The Building
of Character
Chapter
14
Page
5

Helping by Prayer


It may become needful to qualify the prayer that our friend shall recover. It may be God’s will that he should now go home. We may still give full vent to love’s yearning that he shall get well; but at the close of our intense supplication we must submit it all to God’s wisdom in the refrain, “Nevertheless, not as I will, but as thou wilt.” If love be true, it is always the very best thing that we ask for our dear ones when we pray for them; and the best — God’s best — for them may be, not longer life in this world, but heaven, the crowning of their life in immortal glory and blessedness.

Or our friend may be in some trouble. He may be staggering under a heavy load, and it may seem to us that the best blessing which could come to him would be the lifting away of the load. But, as we begin to pray, we remember that the truest and most loving prayer for him must be that he shall stand perfect and complete in all God’s will. Possibly his load is part of God’s will to bring out the best that is in him.

In all our praying for our friends we are to think first of their higher, spiritual good. We are to seek for them above all things that they may grow into all the beauty of perfect Christian character. It is a poor, superficial friendship which desires chiefly our friend’s present ease and mere earthly good. It is asking for him a stone instead of bread, a scorpion instead of an egg, or a serpent instead of a fish. Those who seek for their friends only earthly things, are choosing for them only the husks, and omitting to choose for them the golden grain which would feed their immortal nature.
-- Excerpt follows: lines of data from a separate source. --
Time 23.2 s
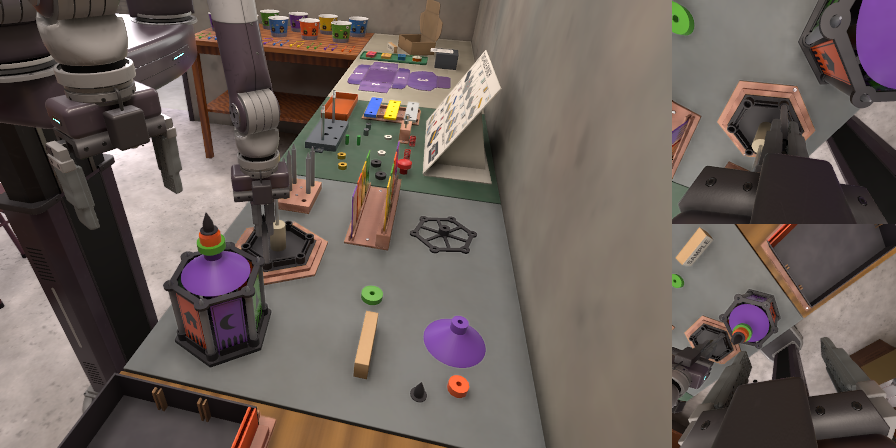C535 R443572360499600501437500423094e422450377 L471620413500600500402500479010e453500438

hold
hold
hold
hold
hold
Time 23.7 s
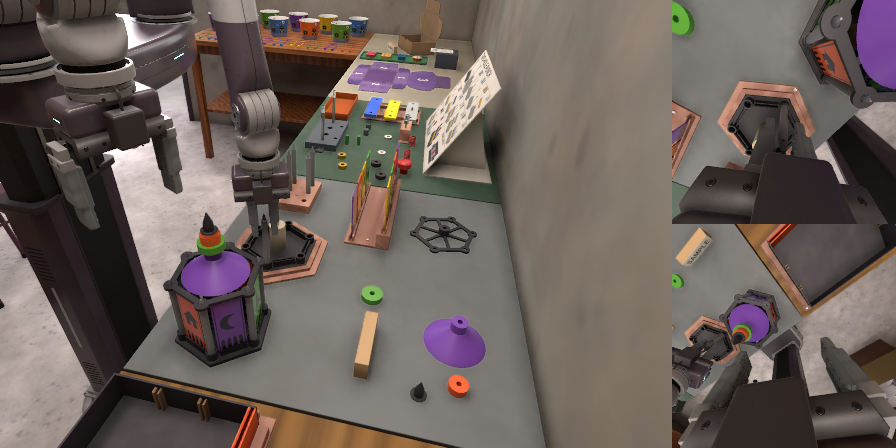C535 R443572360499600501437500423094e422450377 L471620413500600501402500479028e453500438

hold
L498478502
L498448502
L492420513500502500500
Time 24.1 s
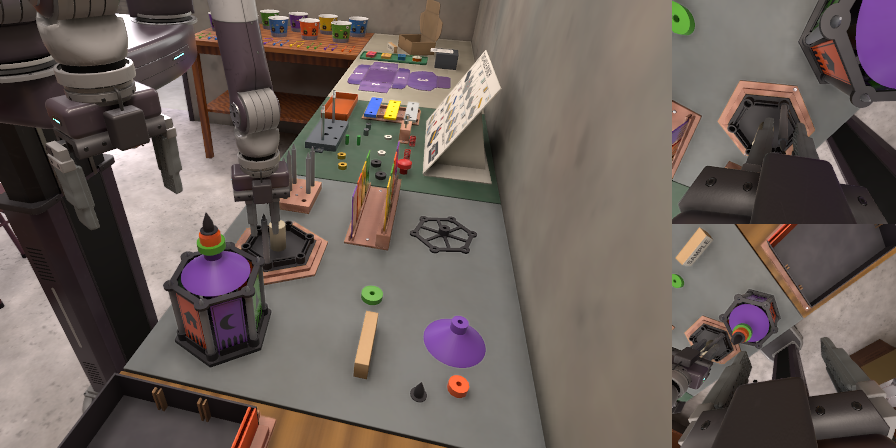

We sin against our loved ones when we seek for them merely the things or own frail, shortsighted judgment may desire for them. Love is true only when it rises into heavenly heights, and craves, for those that are dear, the things of God’s own blessed perfect will. This is not always easy. It is hard for us to say, “They will be done,” when it means that or loved one must endure sore pain, or walk in deep shadows, or be humbled under God’s mighty hand.